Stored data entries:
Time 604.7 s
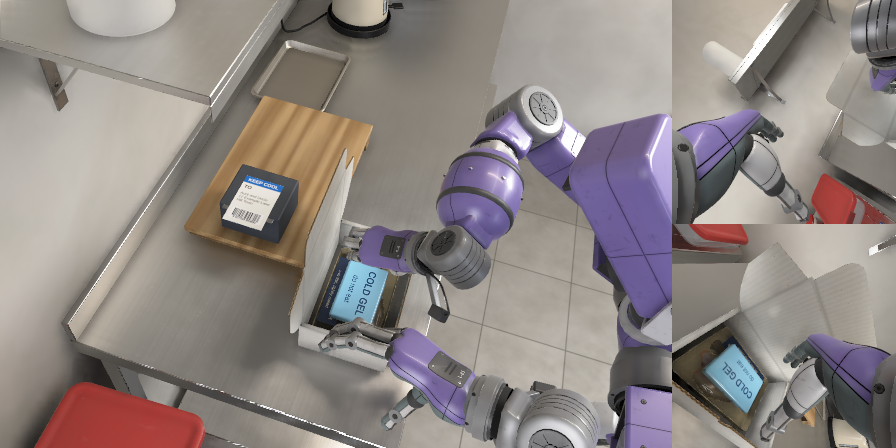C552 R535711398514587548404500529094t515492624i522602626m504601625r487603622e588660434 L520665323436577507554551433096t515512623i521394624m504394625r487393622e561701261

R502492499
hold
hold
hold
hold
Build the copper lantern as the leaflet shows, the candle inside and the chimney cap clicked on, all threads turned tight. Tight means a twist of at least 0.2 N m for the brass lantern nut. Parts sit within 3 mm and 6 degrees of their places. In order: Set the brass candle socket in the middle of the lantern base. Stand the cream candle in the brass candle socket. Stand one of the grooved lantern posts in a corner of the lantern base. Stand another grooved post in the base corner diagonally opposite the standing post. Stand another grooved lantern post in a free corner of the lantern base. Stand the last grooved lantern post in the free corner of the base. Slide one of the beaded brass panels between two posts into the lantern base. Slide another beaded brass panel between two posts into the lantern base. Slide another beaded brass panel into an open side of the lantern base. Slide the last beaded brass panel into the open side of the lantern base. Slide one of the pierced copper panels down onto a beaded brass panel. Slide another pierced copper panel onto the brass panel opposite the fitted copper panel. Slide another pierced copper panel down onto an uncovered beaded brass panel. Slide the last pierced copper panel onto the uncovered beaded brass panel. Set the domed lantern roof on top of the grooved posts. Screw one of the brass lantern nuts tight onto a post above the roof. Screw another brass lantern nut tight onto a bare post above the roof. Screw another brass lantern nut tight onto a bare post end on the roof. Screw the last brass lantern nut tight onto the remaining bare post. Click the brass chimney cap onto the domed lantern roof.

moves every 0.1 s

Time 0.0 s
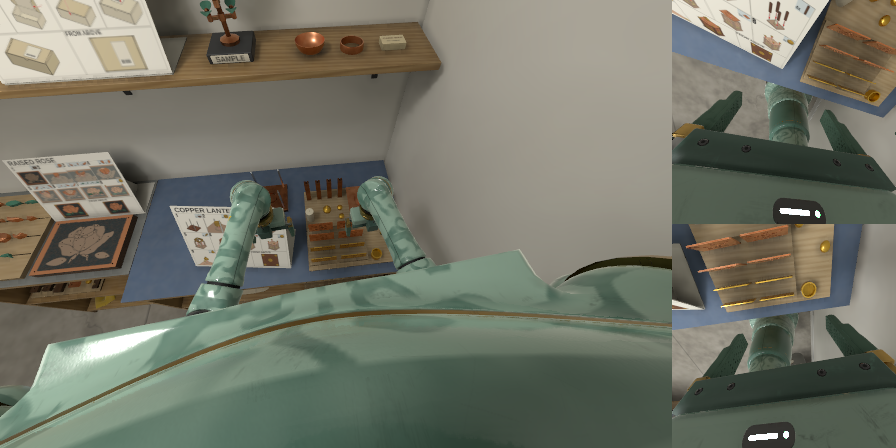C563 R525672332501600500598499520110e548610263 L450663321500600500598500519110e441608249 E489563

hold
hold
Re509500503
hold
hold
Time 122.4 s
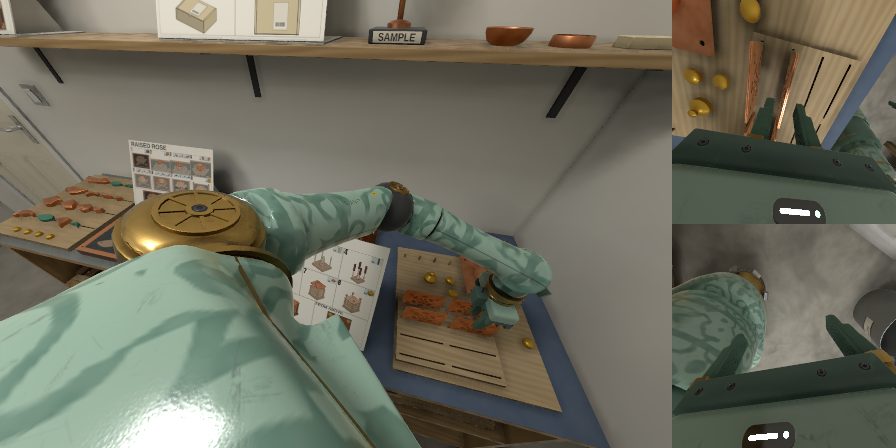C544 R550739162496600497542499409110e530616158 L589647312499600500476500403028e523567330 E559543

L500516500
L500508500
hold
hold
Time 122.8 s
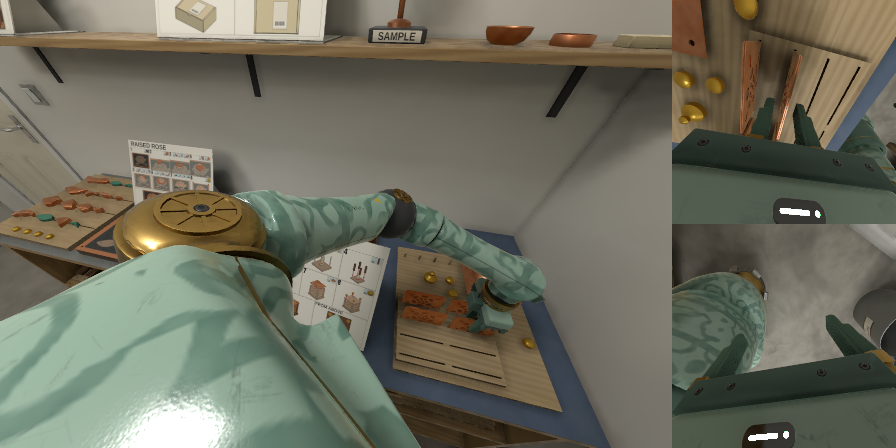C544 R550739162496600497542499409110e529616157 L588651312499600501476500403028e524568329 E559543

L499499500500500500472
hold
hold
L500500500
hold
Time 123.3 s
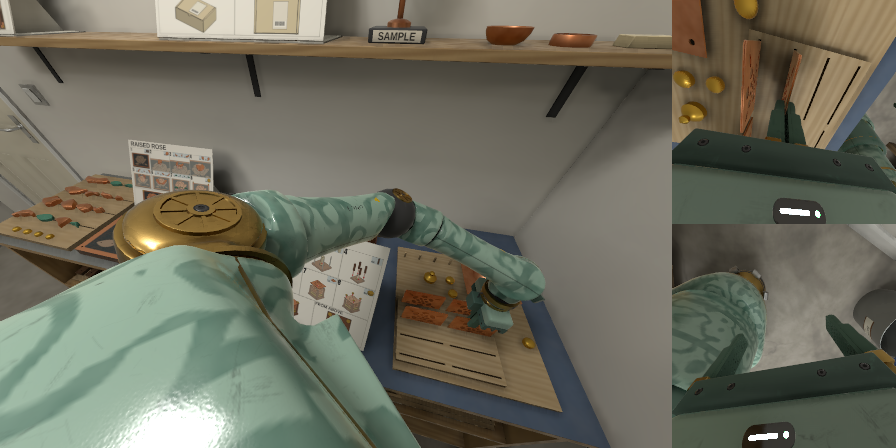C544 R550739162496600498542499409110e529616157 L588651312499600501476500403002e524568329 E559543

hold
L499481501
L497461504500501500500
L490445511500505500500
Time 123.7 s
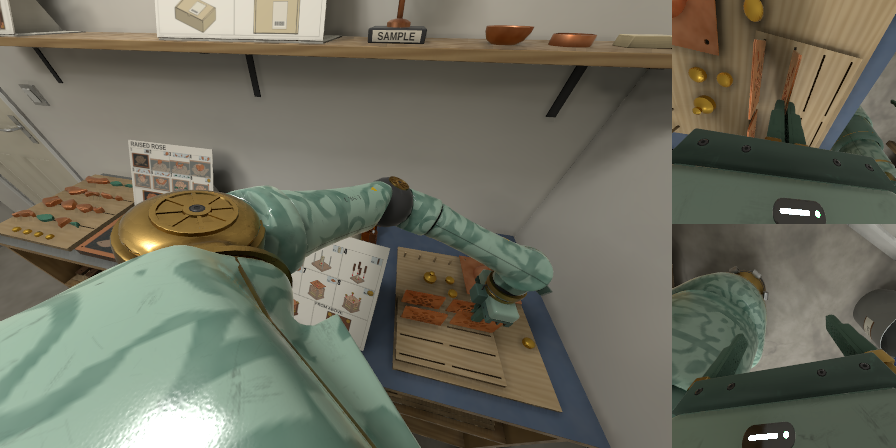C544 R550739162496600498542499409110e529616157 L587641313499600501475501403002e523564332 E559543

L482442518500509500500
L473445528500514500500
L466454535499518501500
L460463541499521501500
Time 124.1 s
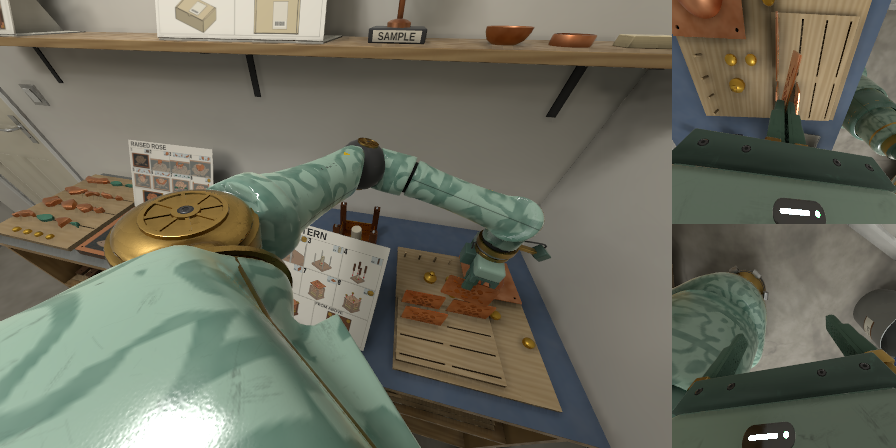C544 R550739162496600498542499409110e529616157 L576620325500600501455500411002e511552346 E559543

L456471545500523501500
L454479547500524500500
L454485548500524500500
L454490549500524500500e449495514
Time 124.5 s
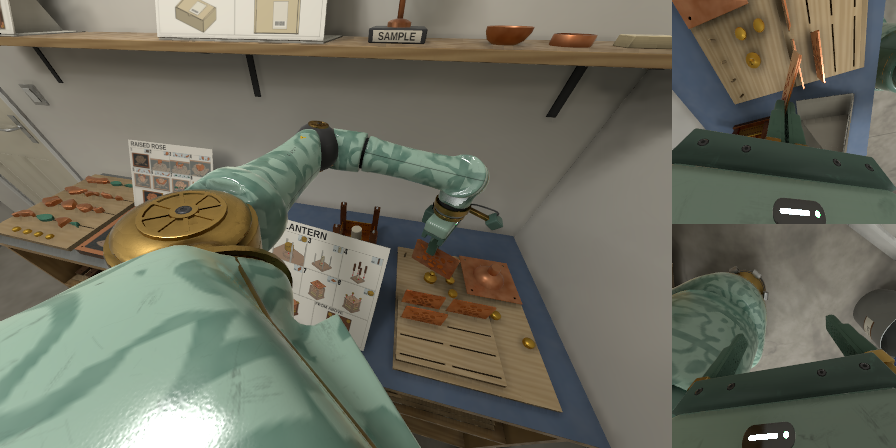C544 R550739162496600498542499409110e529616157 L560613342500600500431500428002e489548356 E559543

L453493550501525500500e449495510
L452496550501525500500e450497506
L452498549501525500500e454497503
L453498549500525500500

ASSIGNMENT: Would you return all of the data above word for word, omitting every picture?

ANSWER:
Time 604.7 s
C552 R535711398514587548404500529094t515492624i522602626m504601625r487603622e588660434 L520665323436577507554551433096t515512623i521394624m504394625r487393622e561701261

R502492499
hold
hold
hold
hold
Build the copper lantern as the leaflet shows, the candle inside and the chimney cap clicked on, all threads turned tight. Tight means a twist of at least 0.2 N m for the brass lantern nut. Parts sit within 3 mm and 6 degrees of their places. In order: Set the brass candle socket in the middle of the lantern base. Stand the cream candle in the brass candle socket. Stand one of the grooved lantern posts in a corner of the lantern base. Stand another grooved post in the base corner diagonally opposite the standing post. Stand another grooved lantern post in a free corner of the lantern base. Stand the last grooved lantern post in the free corner of the base. Slide one of the beaded brass panels between two posts into the lantern base. Slide another beaded brass panel between two posts into the lantern base. Slide another beaded brass panel into an open side of the lantern base. Slide the last beaded brass panel into the open side of the lantern base. Slide one of the pierced copper panels down onto a beaded brass panel. Slide another pierced copper panel onto the brass panel opposite the fitted copper panel. Slide another pierced copper panel down onto an uncovered beaded brass panel. Slide the last pierced copper panel onto the uncovered beaded brass panel. Set the domed lantern roof on top of the grooved posts. Screw one of the brass lantern nuts tight onto a post above the roof. Screw another brass lantern nut tight onto a bare post above the roof. Screw another brass lantern nut tight onto a bare post end on the roof. Screw the last brass lantern nut tight onto the remaining bare post. Click the brass chimney cap onto the domed lantern roof.

moves every 0.1 s

Time 0.0 s
C563 R525672332501600500598499520110e548610263 L450663321500600500598500519110e441608249 E489563

hold
hold
Re509500503
hold
hold
Time 122.4 s
C544 R550739162496600497542499409110e530616158 L589647312499600500476500403028e523567330 E559543

L500516500
L500508500
hold
hold
Time 122.8 s
C544 R550739162496600497542499409110e529616157 L588651312499600501476500403028e524568329 E559543

L499499500500500500472
hold
hold
L500500500
hold
Time 123.3 s
C544 R550739162496600498542499409110e529616157 L588651312499600501476500403002e524568329 E559543

hold
L499481501
L497461504500501500500
L490445511500505500500
Time 123.7 s
C544 R550739162496600498542499409110e529616157 L587641313499600501475501403002e523564332 E559543

L482442518500509500500
L473445528500514500500
L466454535499518501500
L460463541499521501500
Time 124.1 s
C544 R550739162496600498542499409110e529616157 L576620325500600501455500411002e511552346 E559543

L456471545500523501500
L454479547500524500500
L454485548500524500500
L454490549500524500500e449495514
Time 124.5 s
C544 R550739162496600498542499409110e529616157 L560613342500600500431500428002e489548356 E559543

L453493550501525500500e449495510
L452496550501525500500e450497506
L452498549501525500500e454497503
L453498549500525500500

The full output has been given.